Paraphrased from a sutta from memory: "If one were to preach a doctrine of the self as existent, one falls into error. If one were to preach a doctrine of the self as non existent, one falls into error."

Serendipitously, there are some fascinating parallels between this dichotomy/opposition and what Zevedei Barbu describes in Problems of Historical Psychology (a short, fairly readable book which I recommend, not because most of what Barbu says is right—his views are rooted largely in a psychodynamic perspective, after all, so there’s an upper bound on literal correctness/truth of what he says—but because the book is packed with fascinating and, to me, fairly novel perspectives, some of which make predictions that sound like surprisingly familiar descriptions of social phenomena and dynamics which we have all observed).

In particular, Barbu describes the evolution of civilization as the result of the arrival on the scene of the second part of a dichotomy very similar to (but also importantly different from) what you describe (and the beginning of a corresponding conflict/interaction). Under this view, we might construe personal development (of the sort of category that “increasing your agency” might fit into) as a sort of “ontogeny recapitulates phylogeny” echo of that same process.

(I don’t endorse any of this as a literal description of either historical nor personal development—but, again, the perspective is an interesting one.)

In particular, Barbu describes the evolution of civilization as the result of the arrival on the scene of the second part of a dichotomy very similar to (but also importantly different from) what you describe (and the beginning of a corresponding conflict/interaction).

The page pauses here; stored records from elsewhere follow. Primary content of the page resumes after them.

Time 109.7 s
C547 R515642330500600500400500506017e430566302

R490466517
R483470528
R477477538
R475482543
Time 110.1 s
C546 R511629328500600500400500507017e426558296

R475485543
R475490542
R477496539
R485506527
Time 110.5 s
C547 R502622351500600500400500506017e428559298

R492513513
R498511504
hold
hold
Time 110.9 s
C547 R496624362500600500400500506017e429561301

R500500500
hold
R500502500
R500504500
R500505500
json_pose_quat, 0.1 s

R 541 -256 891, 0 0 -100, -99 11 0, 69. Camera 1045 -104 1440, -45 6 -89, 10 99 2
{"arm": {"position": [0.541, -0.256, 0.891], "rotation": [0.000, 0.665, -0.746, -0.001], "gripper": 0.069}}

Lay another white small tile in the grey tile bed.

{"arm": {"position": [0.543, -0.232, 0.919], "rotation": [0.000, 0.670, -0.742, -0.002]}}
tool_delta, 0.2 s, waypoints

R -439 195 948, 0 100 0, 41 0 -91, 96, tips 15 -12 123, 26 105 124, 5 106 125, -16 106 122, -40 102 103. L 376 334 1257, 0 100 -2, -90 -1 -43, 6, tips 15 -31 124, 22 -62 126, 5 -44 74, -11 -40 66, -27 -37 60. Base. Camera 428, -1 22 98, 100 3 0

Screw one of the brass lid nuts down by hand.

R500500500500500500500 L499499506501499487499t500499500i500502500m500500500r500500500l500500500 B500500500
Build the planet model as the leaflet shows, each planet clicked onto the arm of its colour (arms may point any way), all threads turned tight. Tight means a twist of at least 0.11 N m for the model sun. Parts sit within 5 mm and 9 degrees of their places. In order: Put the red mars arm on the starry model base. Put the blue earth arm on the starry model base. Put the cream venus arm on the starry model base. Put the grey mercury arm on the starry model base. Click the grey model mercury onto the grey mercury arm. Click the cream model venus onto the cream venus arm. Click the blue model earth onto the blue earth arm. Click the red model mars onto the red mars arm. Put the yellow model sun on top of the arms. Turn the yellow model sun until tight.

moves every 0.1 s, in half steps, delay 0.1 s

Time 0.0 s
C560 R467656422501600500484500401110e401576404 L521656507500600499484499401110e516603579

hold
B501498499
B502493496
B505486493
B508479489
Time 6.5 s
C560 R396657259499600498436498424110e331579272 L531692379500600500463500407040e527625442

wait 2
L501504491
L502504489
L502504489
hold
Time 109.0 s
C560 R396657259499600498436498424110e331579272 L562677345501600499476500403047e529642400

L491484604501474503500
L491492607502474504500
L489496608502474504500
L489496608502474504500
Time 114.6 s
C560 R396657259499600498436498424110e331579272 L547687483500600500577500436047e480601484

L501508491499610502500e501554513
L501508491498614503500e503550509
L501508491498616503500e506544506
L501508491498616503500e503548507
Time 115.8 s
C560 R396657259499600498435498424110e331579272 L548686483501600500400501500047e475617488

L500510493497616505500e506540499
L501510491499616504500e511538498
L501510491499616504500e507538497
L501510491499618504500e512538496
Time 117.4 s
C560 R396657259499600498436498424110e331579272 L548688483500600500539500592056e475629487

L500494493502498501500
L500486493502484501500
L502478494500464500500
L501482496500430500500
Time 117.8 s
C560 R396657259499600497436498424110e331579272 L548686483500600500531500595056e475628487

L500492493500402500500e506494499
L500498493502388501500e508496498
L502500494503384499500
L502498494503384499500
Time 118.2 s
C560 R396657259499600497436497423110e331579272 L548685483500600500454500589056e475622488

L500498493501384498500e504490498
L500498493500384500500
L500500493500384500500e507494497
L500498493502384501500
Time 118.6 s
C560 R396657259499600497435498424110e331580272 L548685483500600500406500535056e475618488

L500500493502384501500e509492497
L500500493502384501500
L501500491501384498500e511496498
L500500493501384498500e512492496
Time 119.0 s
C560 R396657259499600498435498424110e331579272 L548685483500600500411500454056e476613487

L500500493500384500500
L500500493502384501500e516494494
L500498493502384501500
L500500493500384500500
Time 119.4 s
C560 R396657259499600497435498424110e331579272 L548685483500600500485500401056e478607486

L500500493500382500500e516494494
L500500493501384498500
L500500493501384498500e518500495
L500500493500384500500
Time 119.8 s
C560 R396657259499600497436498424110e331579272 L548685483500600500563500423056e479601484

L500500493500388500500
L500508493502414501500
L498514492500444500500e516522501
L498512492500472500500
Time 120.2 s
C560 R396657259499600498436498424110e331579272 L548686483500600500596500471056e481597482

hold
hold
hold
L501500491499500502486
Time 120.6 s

Under this view, we might construe personal development (of the sort of category that “increasing your agency” might fit into) as a sort of “ontogeny recapitulates phylogeny” echo of that same process.

Reading this, what I'm imagining is that the development of individuals happens through this conflict/interaction between 'individual desires' and 'external reality', and that the development of civilization happens through the conflict/interaction between 'individual desires' and 'external social reality'. (Using the same sort of labeling scheme, I'm thinking of this as 'self' and 'others'.)

I suspect there's a detail being added by the "ontogeny recapitulates phylogeny" reference that I'm missing; the obvious echo is "if you already have machinery for managing the conflict/interaction of two forces that you need to do for individual agency in physical reality, just do the same thing for individual agency in social reality." Thinking about it more, it seems like if we take the individual as the 'fish' and the civilization as the 'reptile', there's a way in which the development of the reptile includes within it the development 'as a fish', either through the Sowell-style "Each new generation born is in effect an invasion of civilization by little barbarians, who must be civilized before it is too late" or the forward-looking "when you try to develop your civilization, you have the options of 1) developing yourself and 2) developing others / the dynamics of the civilization."